На крючке - Виктор Козько
Шрифт:
Интервал:
Закладка:
Я хорошо знал, что сомы здесь есть. Сравнительно небольшие сомики, сомята, изредка попадались в жаки и мережи деревенских рыбаков. Но местные люди их не ели ни в каком виде. Побаивались и брезговали. Как, кстати, относились и к ракам: питаются падалью, утопленниками — падальщики и людожоры. А полешуки блюли чистоту, даже духа грешного и нечистого чурались. Я же сам был нечист и грешен, млел увидеть каннибала, может, и подружиться с ним.

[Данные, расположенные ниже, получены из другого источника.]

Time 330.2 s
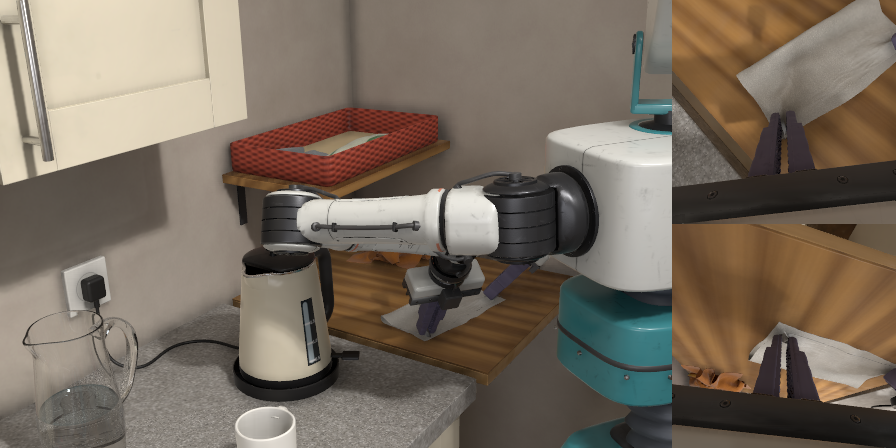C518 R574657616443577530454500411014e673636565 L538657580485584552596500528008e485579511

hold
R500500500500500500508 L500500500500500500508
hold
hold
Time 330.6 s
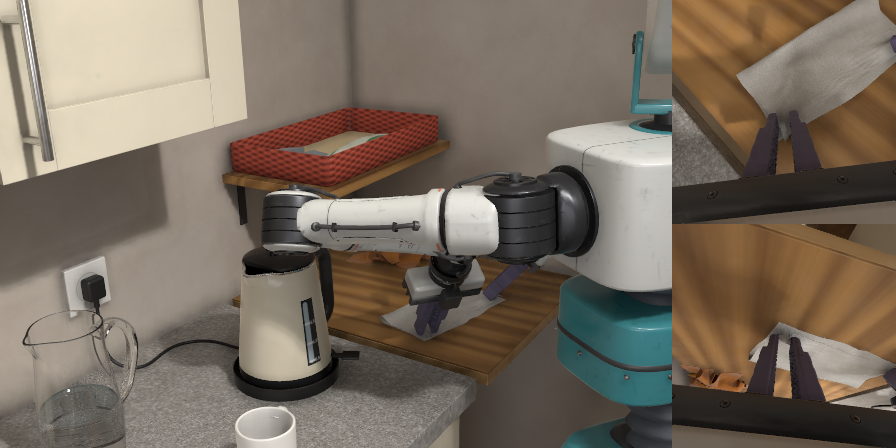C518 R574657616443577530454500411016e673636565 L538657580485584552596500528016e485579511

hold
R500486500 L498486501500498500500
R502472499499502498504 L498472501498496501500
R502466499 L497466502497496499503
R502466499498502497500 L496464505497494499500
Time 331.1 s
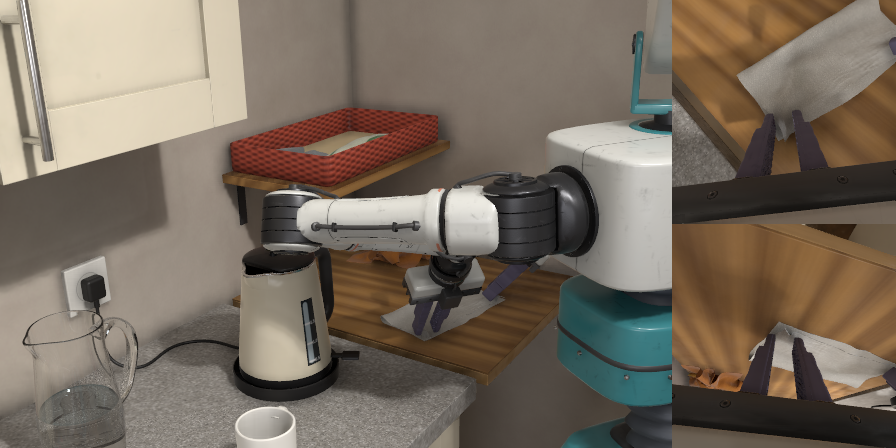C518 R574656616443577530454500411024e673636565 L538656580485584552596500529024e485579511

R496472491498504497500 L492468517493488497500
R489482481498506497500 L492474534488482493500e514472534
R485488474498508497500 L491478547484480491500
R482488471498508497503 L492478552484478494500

И увидел. В деревне появились пришлые люди. Корчевщики пней, земных останков памяти былого бора, может, и кедрового. Выбивали ее толом, динамитом и аммонитом. Пни были на удивление уцепистые, янтарно смолистые, сине-злобно пылающие, как невыкорчеванная память прошлого. Именно такие, что крайне нужны многочисленным смолокуркам каждого райцентра и местечка, на окраинах которых они тогда размещались, подобно египетским пирамидам, только маленьким и довольно мерзко дымящим. В тех пирамидах добывались горюче-смазочные материалы — энергоносители тележно-колесного времени — древесный уголь, деготь, скипидар. Прошлое, прибранное в стога и копы, как братские надмогильные обелиски, бугорно присыпанное землей, тлело и чадило, уже окончательно отходя, истекая черной горькой слезой уходящего дня.

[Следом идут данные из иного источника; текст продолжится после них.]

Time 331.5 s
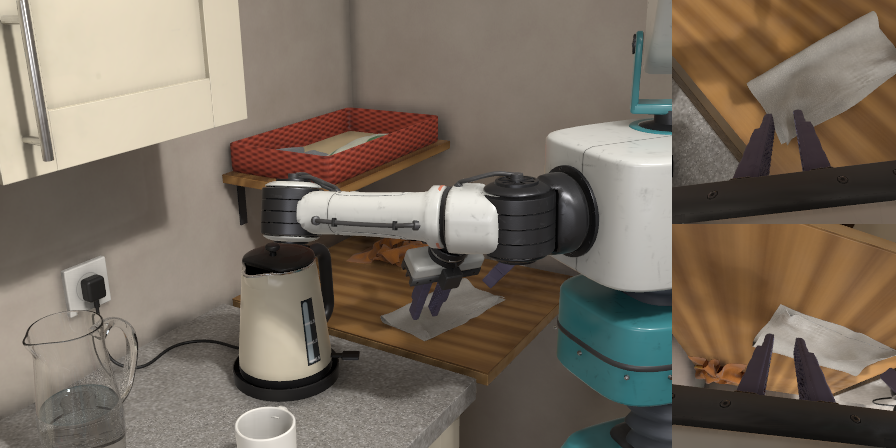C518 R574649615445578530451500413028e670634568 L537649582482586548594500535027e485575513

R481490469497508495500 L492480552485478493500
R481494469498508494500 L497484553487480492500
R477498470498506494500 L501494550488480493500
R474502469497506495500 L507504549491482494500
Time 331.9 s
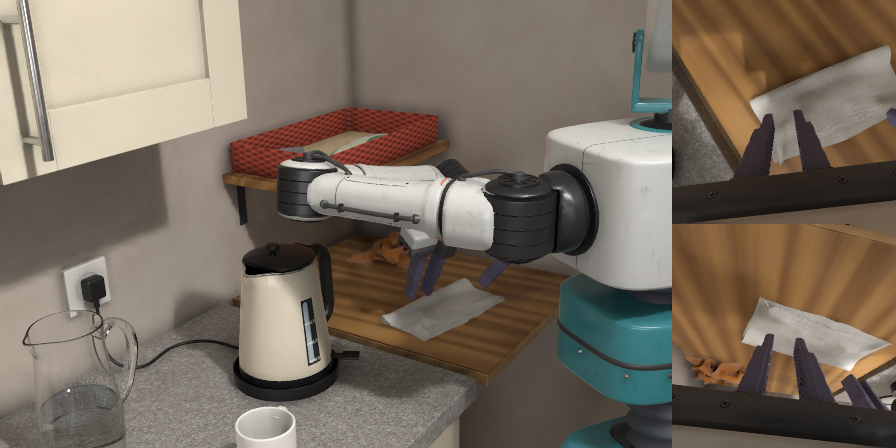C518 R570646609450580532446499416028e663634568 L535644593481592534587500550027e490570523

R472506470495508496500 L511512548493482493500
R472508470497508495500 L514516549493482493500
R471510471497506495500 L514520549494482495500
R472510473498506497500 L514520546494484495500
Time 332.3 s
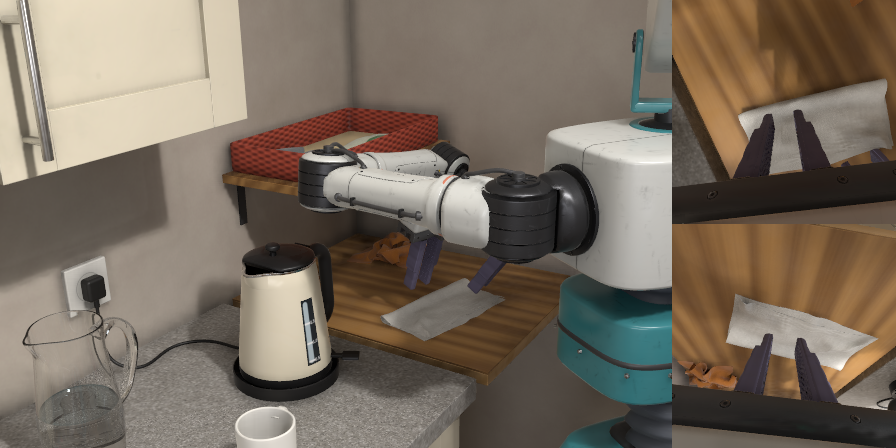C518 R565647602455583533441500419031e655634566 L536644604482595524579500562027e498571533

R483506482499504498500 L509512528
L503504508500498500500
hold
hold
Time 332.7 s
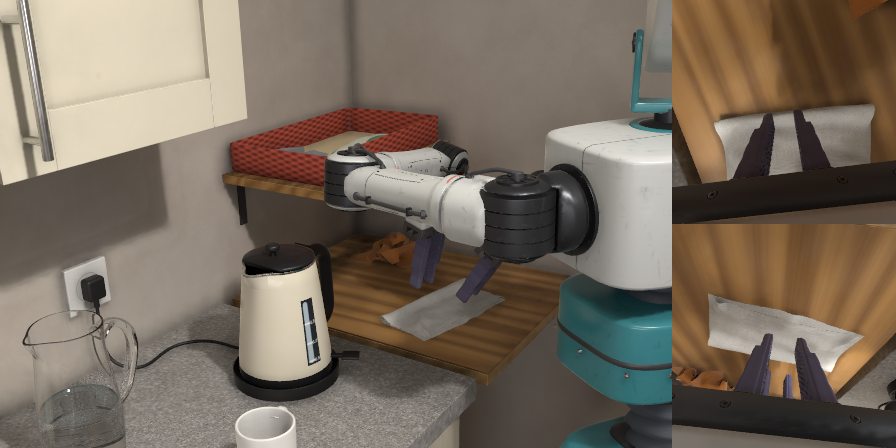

Именно корчевщики, чистильщики памяти, выкурили и добыли монстра. Сома деревенского озера. Выкорчевали его из бездны динамитом, толовыми шашками. Как это случилось, я не успел уследить. Примчался уже на взрыв, громом с чистого неба потрясший село. Сома уже извлекли из озера и возложили на телегу. Конь испуганно всхрапывал, оглядывался, тужась тронуться с места. Полностью сом на телегу не поместился. Хвост свисал до земли и волочился по песку деревенской колеи. На нем оседала серая дорожная пыль, скрадывая живые краски рыбы. Это меня больше всего впечатлило и взволновало: одна лишь горсть летучего песка способна превратить живого в мертвого. Я готов был зажмуриться и заплакать.

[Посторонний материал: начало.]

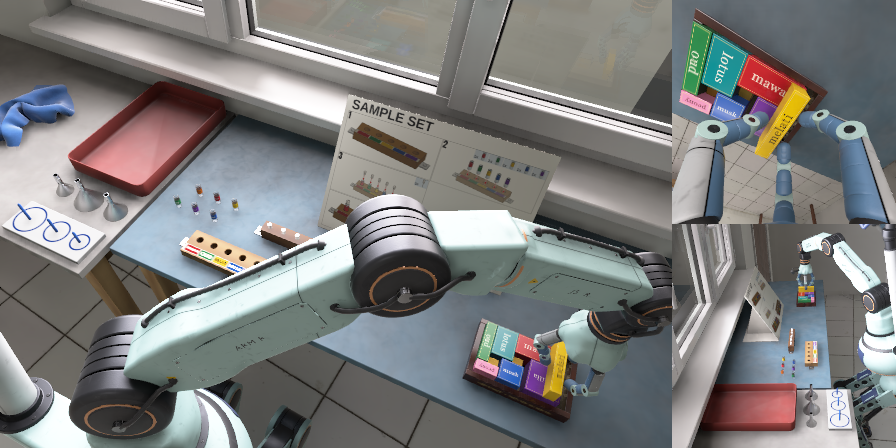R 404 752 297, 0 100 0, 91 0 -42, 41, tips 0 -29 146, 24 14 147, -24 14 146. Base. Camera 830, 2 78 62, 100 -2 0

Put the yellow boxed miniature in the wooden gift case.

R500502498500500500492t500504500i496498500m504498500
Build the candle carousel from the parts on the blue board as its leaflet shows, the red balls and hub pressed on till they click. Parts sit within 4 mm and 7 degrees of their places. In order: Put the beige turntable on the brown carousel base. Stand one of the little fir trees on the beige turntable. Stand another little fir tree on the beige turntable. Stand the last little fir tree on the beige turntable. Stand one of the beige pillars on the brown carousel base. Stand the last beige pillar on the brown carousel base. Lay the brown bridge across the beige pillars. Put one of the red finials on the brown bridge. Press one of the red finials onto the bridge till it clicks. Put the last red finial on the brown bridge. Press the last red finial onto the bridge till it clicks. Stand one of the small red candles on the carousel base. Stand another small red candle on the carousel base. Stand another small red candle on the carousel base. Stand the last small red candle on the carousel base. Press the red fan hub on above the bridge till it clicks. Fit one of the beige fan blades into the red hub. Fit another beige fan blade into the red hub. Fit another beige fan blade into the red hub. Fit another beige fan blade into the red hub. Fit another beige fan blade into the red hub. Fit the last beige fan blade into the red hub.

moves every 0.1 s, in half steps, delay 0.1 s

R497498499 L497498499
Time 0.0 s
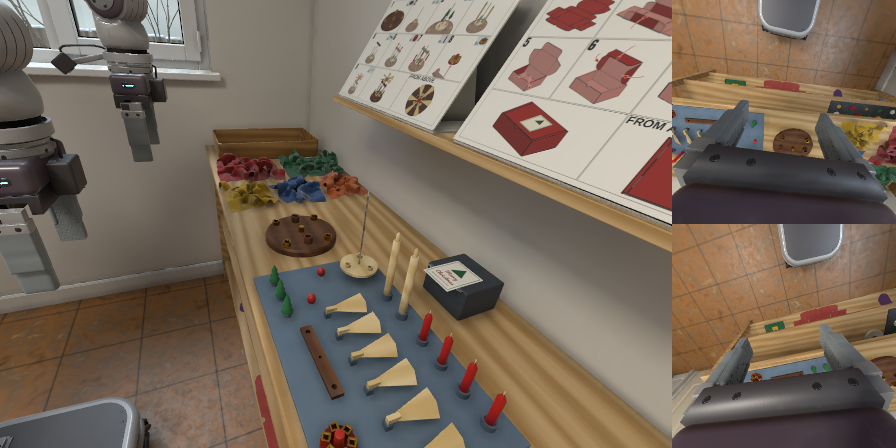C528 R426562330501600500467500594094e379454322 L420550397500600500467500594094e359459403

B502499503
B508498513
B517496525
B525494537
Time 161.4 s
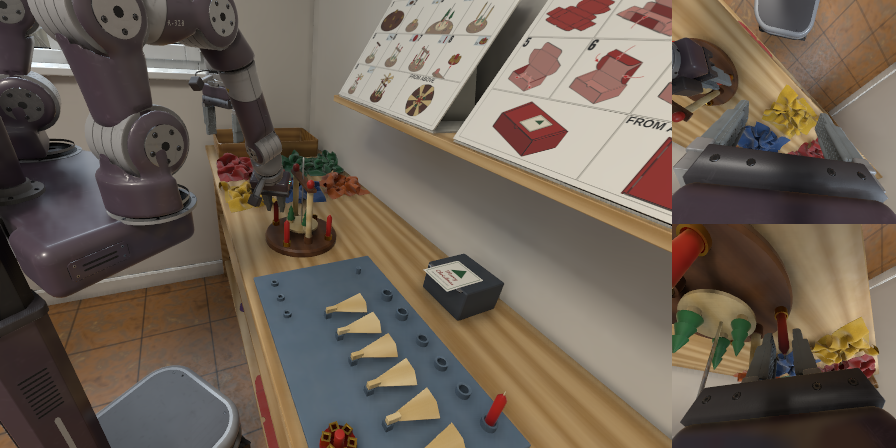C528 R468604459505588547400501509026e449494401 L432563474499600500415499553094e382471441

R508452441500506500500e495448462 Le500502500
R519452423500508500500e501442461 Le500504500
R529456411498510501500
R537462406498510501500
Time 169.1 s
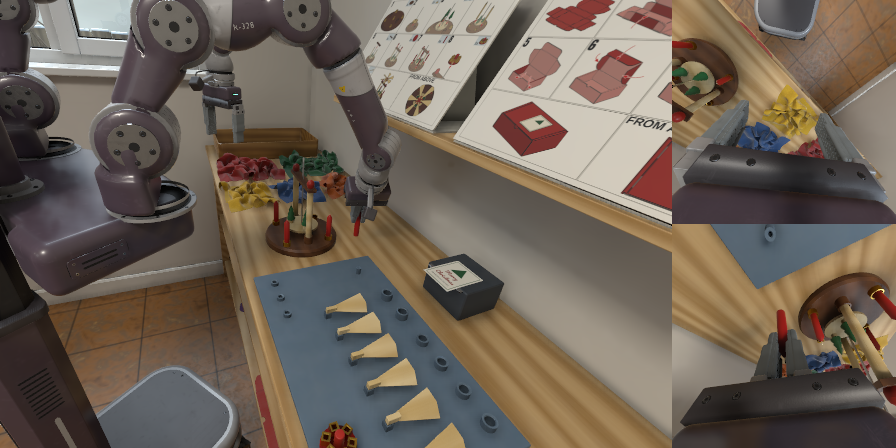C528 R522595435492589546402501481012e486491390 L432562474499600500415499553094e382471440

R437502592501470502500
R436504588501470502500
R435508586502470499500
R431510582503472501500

Но не заплакал. Не заплакал в ту минуту. Глаза набрякли слезами только ночью. Произвольно, во сне. Когда сом пришел ко мне и начал на что-то печально жаловаться, пошевеливая гибким цвета старой алюминиевой проволоки усом, старчески, беззвучно разевая синеватые губы, словно пытался что-то мне передать. Но так и не смог добыть, родить слово. Бессловесность, немота были уже его уделом.
Когда я увидел его на телеге, он еще трепетал, был живой, оглушенный, контуженный, лишенный привычной опоры воды, омовения плавников. А вот глаза, хотя и очень маленькие, глубоко воткнутые в безмежье плоского лба, были вопрошающе живые и умные. Словно кто-то там, в необъятности его тела, не давал угаснуть его сознанию. Приказывал молча и без нареканий подчиниться происшедшему, тому, что неизбежно ему уже наречено: вечному упокоению и небытию. Словно в этом заключено его спасение. И он покорно затих, с достоинством принимая неизбежное, ниспосланную ему последнюю милость небес.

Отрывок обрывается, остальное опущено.